Expression of ER in type 2 EDR cells decreased. We previously reported that type 2 EDR cells relied on ER-independent and JNK-dependent mechanisms and hypothesized that IGF1R occurs via JNK activation [19]; nevertheless, type 2 EDR cells expressed lower levels of IGF1R and were less sensitive to the IGF1R inhibitor. This was indicated as the reason for differences seen in IGF1R inhibition. We previously used AG1024 as an IGF1R inhibitor, which had different specificities compared with ADW-742. AG1024 has a relatively wide spectrum and also inhibits insulin receptor (IR) to some extent. Moreover, mitogenic effects of IGF occur via the IGF1R and the IR.

Glycometabolism is a well-known function of the IR and is specific to isoform B (IR-B), which is the classical form of IR that binds only insulin (Fig. S1). In contrast, a splice variant of the IR isoform A (IR-A) binds insulin and IGF-II and plays an important role in cell proliferation [25,26,27,28]. Here, we used ADW-742, which had a high specificity to IGF1R. As the JNK pathway plays a significant role in the proliferation of breast cancer cells and increases reliance after estrogen deprivation resistance via ER-independent mechanisms [29], activation of this pathway may be attributed to intracellular phosphorylation pathways, such as those seen in IR-A. Further, the existence of an IR/IGF1R hybrid receptor has been reported [30]. Pharmacological characteristics of hybrid-RA highly depend on proliferation owing to the affinity of IGF. To date, some clinical trials using IGF1R inhibitors have had poorer outcomes than expected [31]. This may be attributed to the existence of IR-A and hybrid-RA.

Considering these results together, IGF signaling is regulated by ER and promotes cell growth and proliferation under normal conditions (Fig. 6a). IGF signaling plays a critical role in proliferation and rescues ER signaling in the temporary absence of ER signaling (Fig. 6b). However, breast cancer cells become reliant on other signaling pathways when the expression and function of ER become diminished by long-term blockade of ER signaling. IGF1R inhibition may be useful after acquired AI resistance as long as ER expression is maintained (Fig. 6c). On the contrary, after fulvestrant resistance is acquired, IGF1R inhibition would not be effective due to loss of IGF signaling. Unfortunately, there is currently no reliable method to specifically inhibit IGF1R, IR-A and hybrid-RA; however, the ability to distinguish between IR-A and IR-B could benefit patients with blockade of IGF signaling agents.

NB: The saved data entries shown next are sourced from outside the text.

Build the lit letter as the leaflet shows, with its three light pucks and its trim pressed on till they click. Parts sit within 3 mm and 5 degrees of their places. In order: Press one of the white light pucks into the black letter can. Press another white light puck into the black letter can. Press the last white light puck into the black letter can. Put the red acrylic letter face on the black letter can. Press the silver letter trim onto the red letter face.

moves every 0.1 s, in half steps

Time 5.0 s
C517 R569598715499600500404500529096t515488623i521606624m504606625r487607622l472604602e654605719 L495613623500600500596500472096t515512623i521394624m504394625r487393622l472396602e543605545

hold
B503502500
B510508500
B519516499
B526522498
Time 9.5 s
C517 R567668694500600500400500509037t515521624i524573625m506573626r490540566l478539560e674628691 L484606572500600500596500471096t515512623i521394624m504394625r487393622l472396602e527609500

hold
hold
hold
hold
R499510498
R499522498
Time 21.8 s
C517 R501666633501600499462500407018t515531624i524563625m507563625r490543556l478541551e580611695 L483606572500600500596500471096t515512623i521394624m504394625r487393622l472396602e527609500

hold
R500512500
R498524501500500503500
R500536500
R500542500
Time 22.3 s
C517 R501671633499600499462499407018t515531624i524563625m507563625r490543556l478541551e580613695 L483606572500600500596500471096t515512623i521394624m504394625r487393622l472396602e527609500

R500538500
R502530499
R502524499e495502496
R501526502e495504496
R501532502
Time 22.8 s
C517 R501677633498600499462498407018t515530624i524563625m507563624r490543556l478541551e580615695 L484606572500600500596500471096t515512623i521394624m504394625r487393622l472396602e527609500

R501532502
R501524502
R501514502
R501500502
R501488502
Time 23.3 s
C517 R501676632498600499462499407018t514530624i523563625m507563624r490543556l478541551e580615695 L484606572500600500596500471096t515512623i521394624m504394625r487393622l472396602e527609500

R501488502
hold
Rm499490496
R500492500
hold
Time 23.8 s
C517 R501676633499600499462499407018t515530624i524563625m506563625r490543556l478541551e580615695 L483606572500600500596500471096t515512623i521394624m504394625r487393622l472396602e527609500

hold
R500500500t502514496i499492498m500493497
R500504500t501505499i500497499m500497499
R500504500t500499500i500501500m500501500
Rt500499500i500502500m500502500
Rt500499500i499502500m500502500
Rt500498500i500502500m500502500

The limitations of this study are that all experiments of this study were conducted in vitro. Further study and investigation especially experiments in animals were needed to apply the IGF1R inhibitor in a clinical setting.

In summary, it is well-established that IGF signaling plays an important role in breast cancer, especially in luminal-type; however, therapies targeting the IGF pathway have not yet been conducted at the bedside. Our study suggests that inhibition of the IGF pathway may be a useful strategy for breast cancer with ER expressing cases, even with acquired AI resistance. These results offer new insights into the selection of patients suitable for effective treatment with these drugs.